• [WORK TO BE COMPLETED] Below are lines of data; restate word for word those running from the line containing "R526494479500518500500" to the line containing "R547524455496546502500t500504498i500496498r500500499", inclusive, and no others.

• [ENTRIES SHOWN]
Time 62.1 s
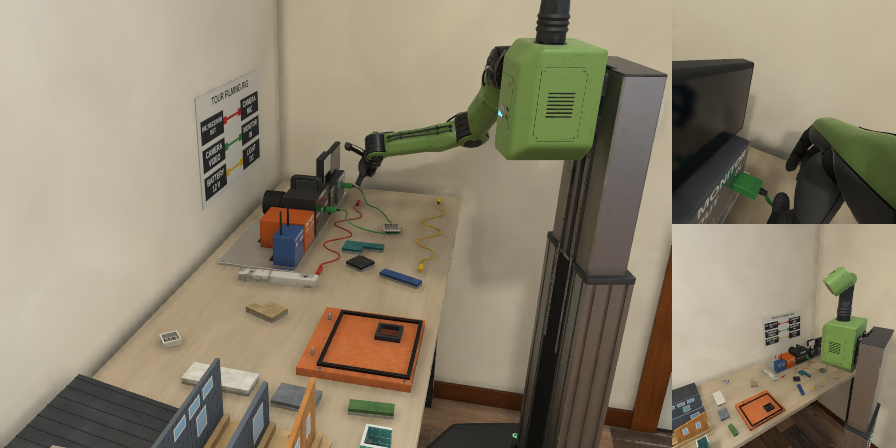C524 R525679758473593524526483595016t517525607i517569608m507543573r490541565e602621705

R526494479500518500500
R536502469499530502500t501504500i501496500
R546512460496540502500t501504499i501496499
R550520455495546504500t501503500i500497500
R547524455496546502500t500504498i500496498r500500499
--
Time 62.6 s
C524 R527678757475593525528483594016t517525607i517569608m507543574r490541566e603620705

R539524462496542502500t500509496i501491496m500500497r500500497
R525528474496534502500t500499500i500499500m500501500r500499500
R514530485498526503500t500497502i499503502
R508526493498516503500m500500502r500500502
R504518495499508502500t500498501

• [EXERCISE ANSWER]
R526494479500518500500
R536502469499530502500t501504500i501496500
R546512460496540502500t501504499i501496499
R550520455495546504500t501503500i500497500
R547524455496546502500t500504498i500496498r500500499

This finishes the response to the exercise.